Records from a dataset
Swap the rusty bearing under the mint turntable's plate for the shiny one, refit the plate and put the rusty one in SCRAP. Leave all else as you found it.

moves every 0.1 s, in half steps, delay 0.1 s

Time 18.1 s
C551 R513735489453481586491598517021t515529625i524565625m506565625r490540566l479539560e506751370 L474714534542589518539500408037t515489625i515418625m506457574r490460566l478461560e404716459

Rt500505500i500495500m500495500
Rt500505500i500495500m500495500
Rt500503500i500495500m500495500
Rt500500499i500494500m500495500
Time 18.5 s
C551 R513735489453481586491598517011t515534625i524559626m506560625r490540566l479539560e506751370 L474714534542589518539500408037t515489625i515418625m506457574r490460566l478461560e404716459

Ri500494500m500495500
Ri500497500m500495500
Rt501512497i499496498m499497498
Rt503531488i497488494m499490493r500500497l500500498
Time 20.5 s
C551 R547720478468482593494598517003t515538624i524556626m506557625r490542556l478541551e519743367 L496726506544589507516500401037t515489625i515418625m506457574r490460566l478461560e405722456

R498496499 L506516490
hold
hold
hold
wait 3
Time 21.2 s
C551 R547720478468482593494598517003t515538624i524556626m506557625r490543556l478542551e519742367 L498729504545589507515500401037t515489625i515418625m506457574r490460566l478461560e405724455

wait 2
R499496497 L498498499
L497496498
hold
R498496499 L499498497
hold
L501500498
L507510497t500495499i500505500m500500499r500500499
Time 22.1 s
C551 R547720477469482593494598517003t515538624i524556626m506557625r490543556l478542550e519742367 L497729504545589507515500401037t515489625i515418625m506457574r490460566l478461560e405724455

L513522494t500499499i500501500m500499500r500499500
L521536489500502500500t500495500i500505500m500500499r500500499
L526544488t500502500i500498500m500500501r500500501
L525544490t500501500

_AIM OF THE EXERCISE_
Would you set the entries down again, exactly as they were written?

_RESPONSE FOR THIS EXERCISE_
Swap the rusty bearing under the mint turntable's plate for the shiny one, refit the plate and put the rusty one in SCRAP. Leave all else as you found it.

moves every 0.1 s, in half steps, delay 0.1 s

Time 18.1 s
C551 R513735489453481586491598517021t515529625i524565625m506565625r490540566l479539560e506751370 L474714534542589518539500408037t515489625i515418625m506457574r490460566l478461560e404716459

Rt500505500i500495500m500495500
Rt500505500i500495500m500495500
Rt500503500i500495500m500495500
Rt500500499i500494500m500495500
Time 18.5 s
C551 R513735489453481586491598517011t515534625i524559626m506560625r490540566l479539560e506751370 L474714534542589518539500408037t515489625i515418625m506457574r490460566l478461560e404716459

Ri500494500m500495500
Ri500497500m500495500
Rt501512497i499496498m499497498
Rt503531488i497488494m499490493r500500497l500500498
Time 20.5 s
C551 R547720478468482593494598517003t515538624i524556626m506557625r490542556l478541551e519743367 L496726506544589507516500401037t515489625i515418625m506457574r490460566l478461560e405722456

R498496499 L506516490
hold
hold
hold
wait 3
Time 21.2 s
C551 R547720478468482593494598517003t515538624i524556626m506557625r490543556l478542551e519742367 L498729504545589507515500401037t515489625i515418625m506457574r490460566l478461560e405724455

wait 2
R499496497 L498498499
L497496498
hold
R498496499 L499498497
hold
L501500498
L507510497t500495499i500505500m500500499r500500499
Time 22.1 s
C551 R547720477469482593494598517003t515538624i524556626m506557625r490543556l478542550e519742367 L497729504545589507515500401037t515489625i515418625m506457574r490460566l478461560e405724455

L513522494t500499499i500501500m500499500r500499500
L521536489500502500500t500495500i500505500m500500499r500500499
L526544488t500502500i500498500m500500501r500500501
L525544490t500501500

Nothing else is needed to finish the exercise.